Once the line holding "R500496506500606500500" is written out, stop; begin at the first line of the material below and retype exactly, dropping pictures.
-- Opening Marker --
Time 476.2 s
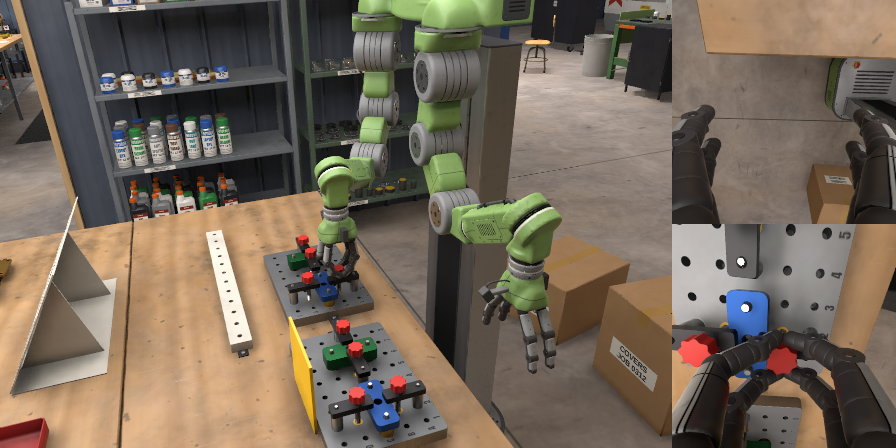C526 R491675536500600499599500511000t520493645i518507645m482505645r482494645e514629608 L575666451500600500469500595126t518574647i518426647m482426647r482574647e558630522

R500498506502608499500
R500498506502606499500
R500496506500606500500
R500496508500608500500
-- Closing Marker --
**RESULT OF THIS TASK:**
Time 476.2 s
C526 R491675536500600499599500511000t520493645i518507645m482505645r482494645e514629608 L575666451500600500469500595126t518574647i518426647m482426647r482574647e558630522

R500498506502608499500
R500498506502606499500
R500496506500606500500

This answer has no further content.